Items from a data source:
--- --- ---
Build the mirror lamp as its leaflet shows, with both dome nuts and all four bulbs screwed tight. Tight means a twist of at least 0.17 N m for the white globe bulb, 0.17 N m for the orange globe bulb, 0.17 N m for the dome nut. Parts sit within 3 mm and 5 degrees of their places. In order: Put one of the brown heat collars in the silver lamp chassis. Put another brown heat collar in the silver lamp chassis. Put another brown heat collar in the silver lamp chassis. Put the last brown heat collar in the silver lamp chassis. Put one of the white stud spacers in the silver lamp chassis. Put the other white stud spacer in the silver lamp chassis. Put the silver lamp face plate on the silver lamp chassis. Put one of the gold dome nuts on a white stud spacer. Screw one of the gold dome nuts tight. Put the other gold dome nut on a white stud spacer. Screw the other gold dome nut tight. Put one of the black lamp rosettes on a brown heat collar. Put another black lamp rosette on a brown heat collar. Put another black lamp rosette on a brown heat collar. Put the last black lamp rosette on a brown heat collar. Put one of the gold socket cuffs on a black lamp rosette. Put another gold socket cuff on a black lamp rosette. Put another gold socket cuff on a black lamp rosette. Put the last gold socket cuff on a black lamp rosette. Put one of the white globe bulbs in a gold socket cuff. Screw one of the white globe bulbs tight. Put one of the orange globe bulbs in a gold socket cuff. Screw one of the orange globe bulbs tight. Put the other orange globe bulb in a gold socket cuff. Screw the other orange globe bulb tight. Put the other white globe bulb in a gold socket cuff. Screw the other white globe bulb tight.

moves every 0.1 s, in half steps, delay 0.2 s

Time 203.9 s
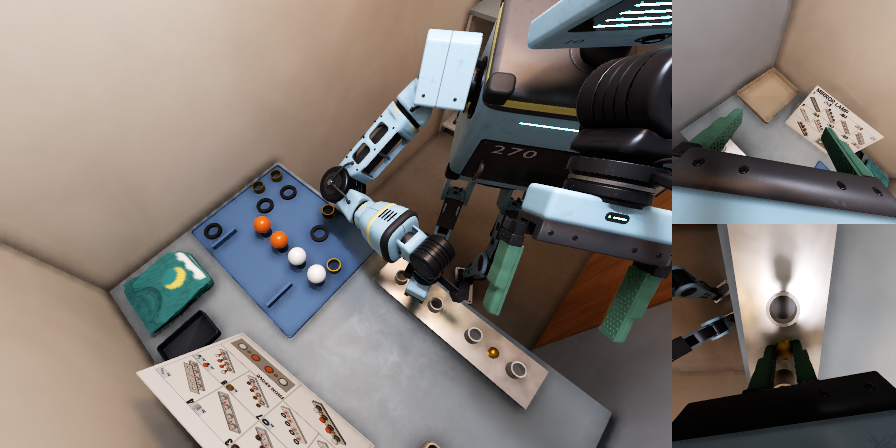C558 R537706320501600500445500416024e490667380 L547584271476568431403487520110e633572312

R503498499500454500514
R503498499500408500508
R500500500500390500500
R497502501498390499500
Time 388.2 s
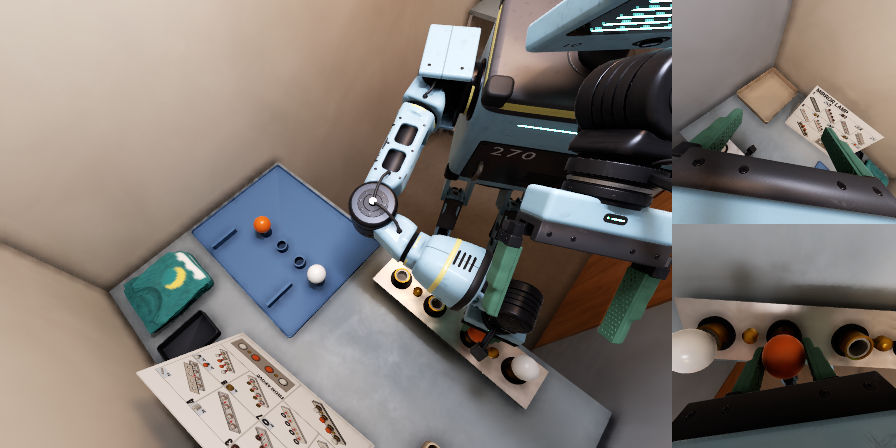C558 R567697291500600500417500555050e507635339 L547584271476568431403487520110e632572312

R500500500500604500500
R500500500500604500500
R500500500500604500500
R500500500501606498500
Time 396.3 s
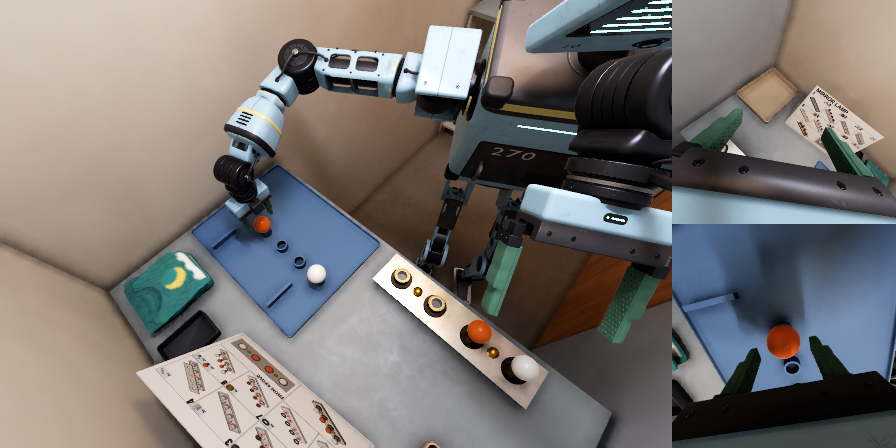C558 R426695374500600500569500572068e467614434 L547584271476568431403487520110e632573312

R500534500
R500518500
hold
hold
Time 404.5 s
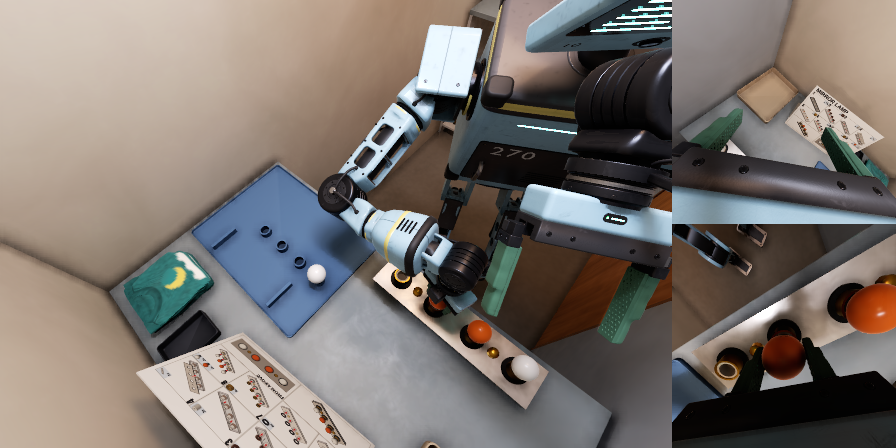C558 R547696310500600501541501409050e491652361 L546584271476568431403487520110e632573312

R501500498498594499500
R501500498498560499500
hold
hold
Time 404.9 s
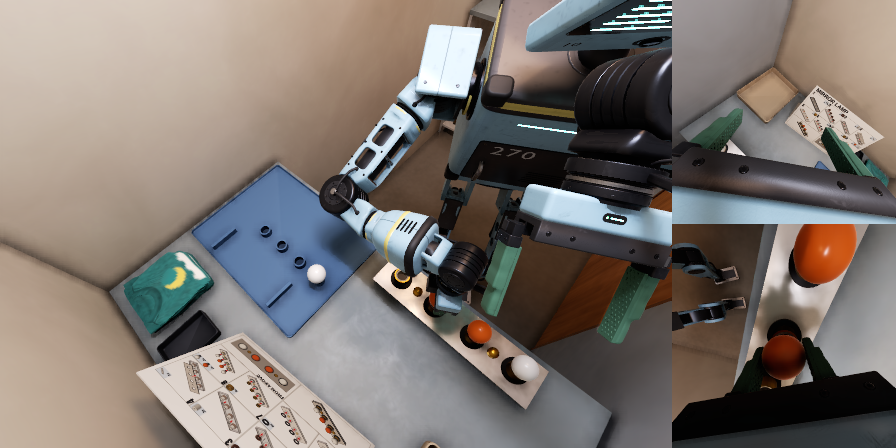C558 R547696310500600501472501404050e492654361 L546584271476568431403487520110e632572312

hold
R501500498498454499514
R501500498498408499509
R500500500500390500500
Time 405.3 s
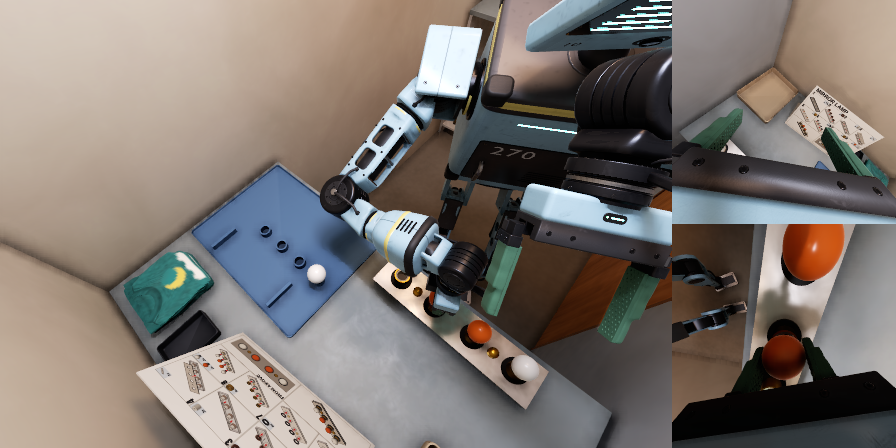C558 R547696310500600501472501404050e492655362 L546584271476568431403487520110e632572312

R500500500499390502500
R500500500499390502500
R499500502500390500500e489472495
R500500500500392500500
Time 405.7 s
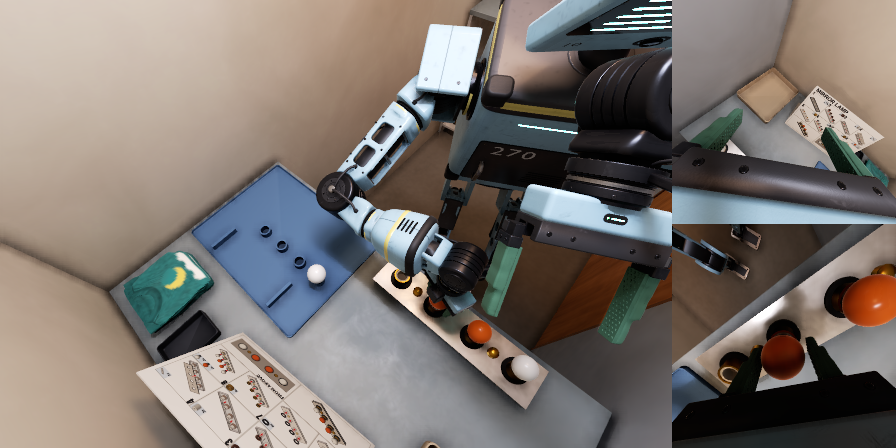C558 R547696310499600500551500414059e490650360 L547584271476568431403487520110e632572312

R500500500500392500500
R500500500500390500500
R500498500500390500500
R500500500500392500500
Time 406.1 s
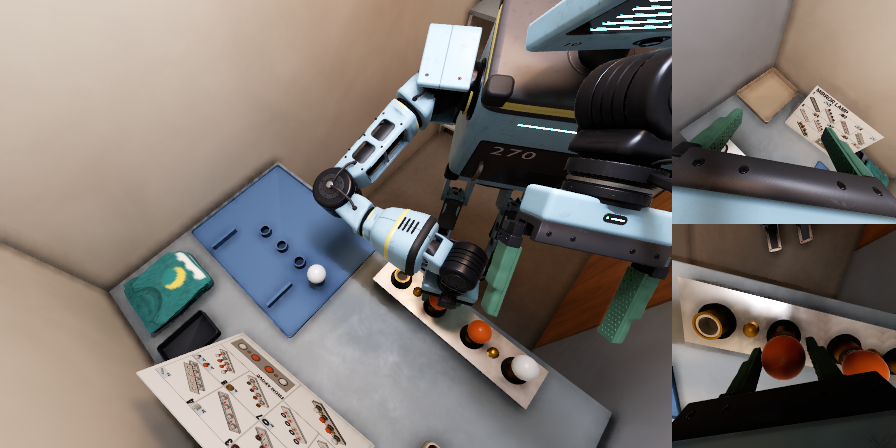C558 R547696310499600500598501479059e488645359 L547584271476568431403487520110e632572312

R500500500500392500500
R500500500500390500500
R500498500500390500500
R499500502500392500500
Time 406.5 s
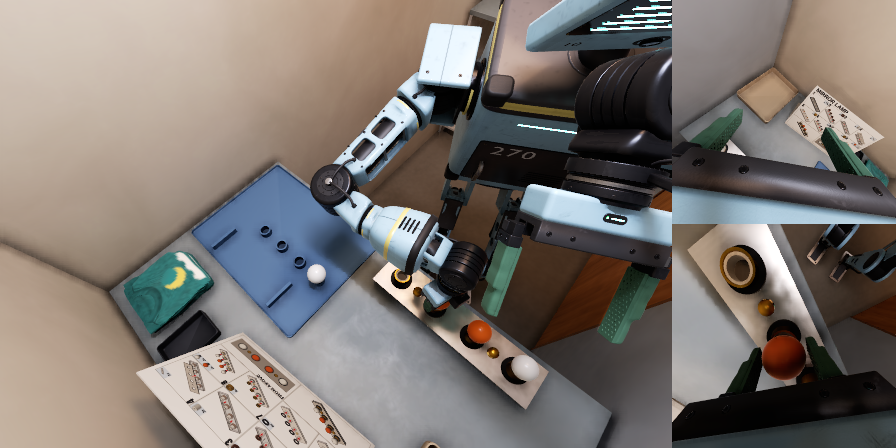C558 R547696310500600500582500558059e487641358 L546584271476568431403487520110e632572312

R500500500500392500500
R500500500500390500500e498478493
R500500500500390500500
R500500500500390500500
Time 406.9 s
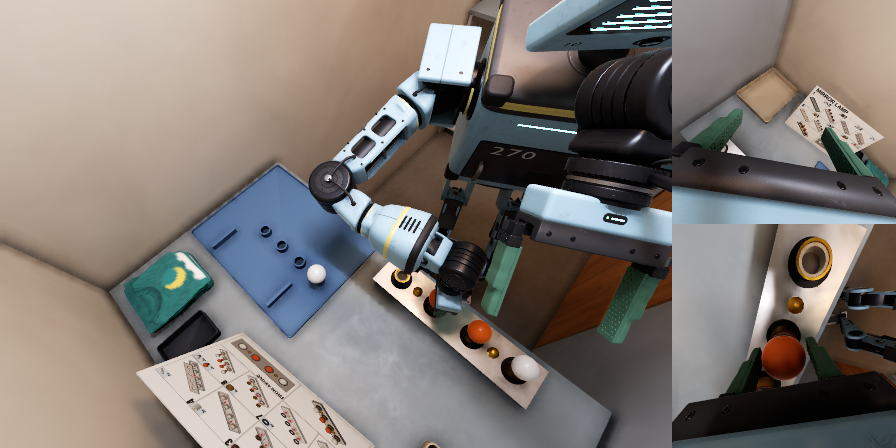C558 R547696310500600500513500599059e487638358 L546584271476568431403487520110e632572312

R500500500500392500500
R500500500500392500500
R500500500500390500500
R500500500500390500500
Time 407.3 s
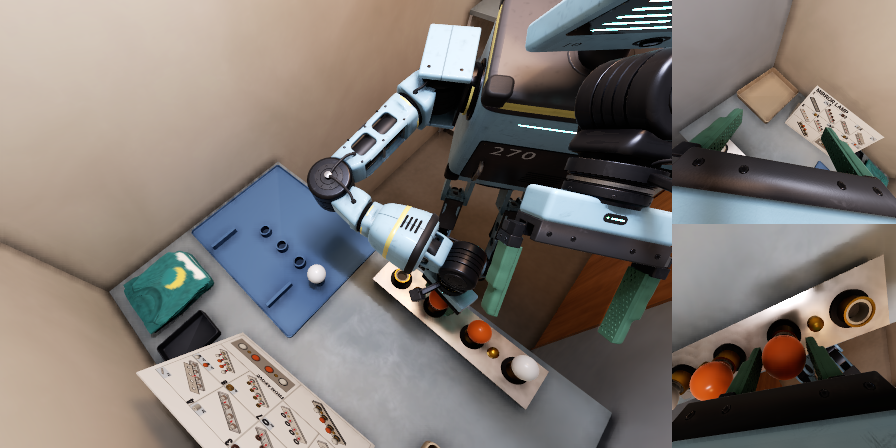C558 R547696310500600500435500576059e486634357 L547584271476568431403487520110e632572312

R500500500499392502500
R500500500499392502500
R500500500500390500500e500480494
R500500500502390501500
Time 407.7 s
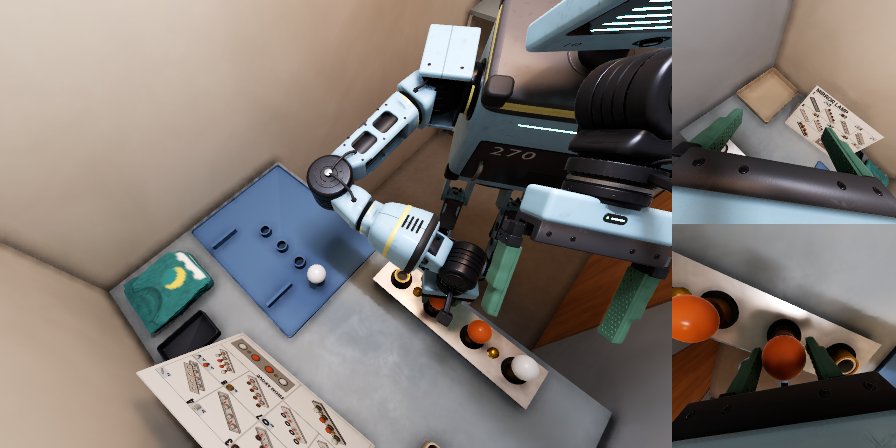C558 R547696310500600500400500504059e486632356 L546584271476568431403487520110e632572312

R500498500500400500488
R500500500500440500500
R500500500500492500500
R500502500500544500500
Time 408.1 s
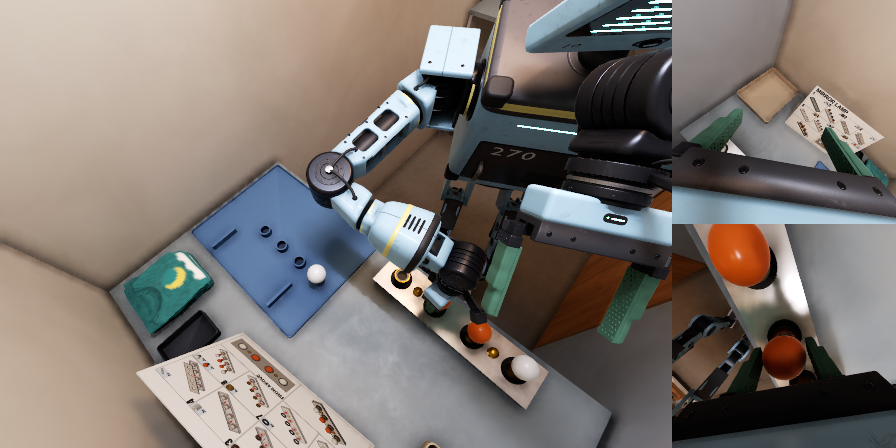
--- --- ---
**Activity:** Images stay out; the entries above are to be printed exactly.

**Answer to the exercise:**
Build the mirror lamp as its leaflet shows, with both dome nuts and all four bulbs screwed tight. Tight means a twist of at least 0.17 N m for the white globe bulb, 0.17 N m for the orange globe bulb, 0.17 N m for the dome nut. Parts sit within 3 mm and 5 degrees of their places. In order: Put one of the brown heat collars in the silver lamp chassis. Put another brown heat collar in the silver lamp chassis. Put another brown heat collar in the silver lamp chassis. Put the last brown heat collar in the silver lamp chassis. Put one of the white stud spacers in the silver lamp chassis. Put the other white stud spacer in the silver lamp chassis. Put the silver lamp face plate on the silver lamp chassis. Put one of the gold dome nuts on a white stud spacer. Screw one of the gold dome nuts tight. Put the other gold dome nut on a white stud spacer. Screw the other gold dome nut tight. Put one of the black lamp rosettes on a brown heat collar. Put another black lamp rosette on a brown heat collar. Put another black lamp rosette on a brown heat collar. Put the last black lamp rosette on a brown heat collar. Put one of the gold socket cuffs on a black lamp rosette. Put another gold socket cuff on a black lamp rosette. Put another gold socket cuff on a black lamp rosette. Put the last gold socket cuff on a black lamp rosette. Put one of the white globe bulbs in a gold socket cuff. Screw one of the white globe bulbs tight. Put one of the orange globe bulbs in a gold socket cuff. Screw one of the orange globe bulbs tight. Put the other orange globe bulb in a gold socket cuff. Screw the other orange globe bulb tight. Put the other white globe bulb in a gold socket cuff. Screw the other white globe bulb tight.

moves every 0.1 s, in half steps, delay 0.2 s

Time 203.9 s
C558 R537706320501600500445500416024e490667380 L547584271476568431403487520110e633572312

R503498499500454500514
R503498499500408500508
R500500500500390500500
R497502501498390499500
Time 388.2 s
C558 R567697291500600500417500555050e507635339 L547584271476568431403487520110e632572312

R500500500500604500500
R500500500500604500500
R500500500500604500500
R500500500501606498500
Time 396.3 s
C558 R426695374500600500569500572068e467614434 L547584271476568431403487520110e632573312

R500534500
R500518500
hold
hold
Time 404.5 s
C558 R547696310500600501541501409050e491652361 L546584271476568431403487520110e632573312

R501500498498594499500
R501500498498560499500
hold
hold
Time 404.9 s
C558 R547696310500600501472501404050e492654361 L546584271476568431403487520110e632572312

hold
R501500498498454499514
R501500498498408499509
R500500500500390500500
Time 405.3 s
C558 R547696310500600501472501404050e492655362 L546584271476568431403487520110e632572312

R500500500499390502500
R500500500499390502500
R499500502500390500500e489472495
R500500500500392500500
Time 405.7 s
C558 R547696310499600500551500414059e490650360 L547584271476568431403487520110e632572312

R500500500500392500500
R500500500500390500500
R500498500500390500500
R500500500500392500500
Time 406.1 s
C558 R547696310499600500598501479059e488645359 L547584271476568431403487520110e632572312

R500500500500392500500
R500500500500390500500
R500498500500390500500
R499500502500392500500
Time 406.5 s
C558 R547696310500600500582500558059e487641358 L546584271476568431403487520110e632572312

R500500500500392500500
R500500500500390500500e498478493
R500500500500390500500
R500500500500390500500
Time 406.9 s
C558 R547696310500600500513500599059e487638358 L546584271476568431403487520110e632572312

R500500500500392500500
R500500500500392500500
R500500500500390500500
R500500500500390500500
Time 407.3 s
C558 R547696310500600500435500576059e486634357 L547584271476568431403487520110e632572312

R500500500499392502500
R500500500499392502500
R500500500500390500500e500480494
R500500500502390501500
Time 407.7 s
C558 R547696310500600500400500504059e486632356 L546584271476568431403487520110e632572312

R500498500500400500488
R500500500500440500500
R500500500500492500500
R500502500500544500500
Time 408.1 s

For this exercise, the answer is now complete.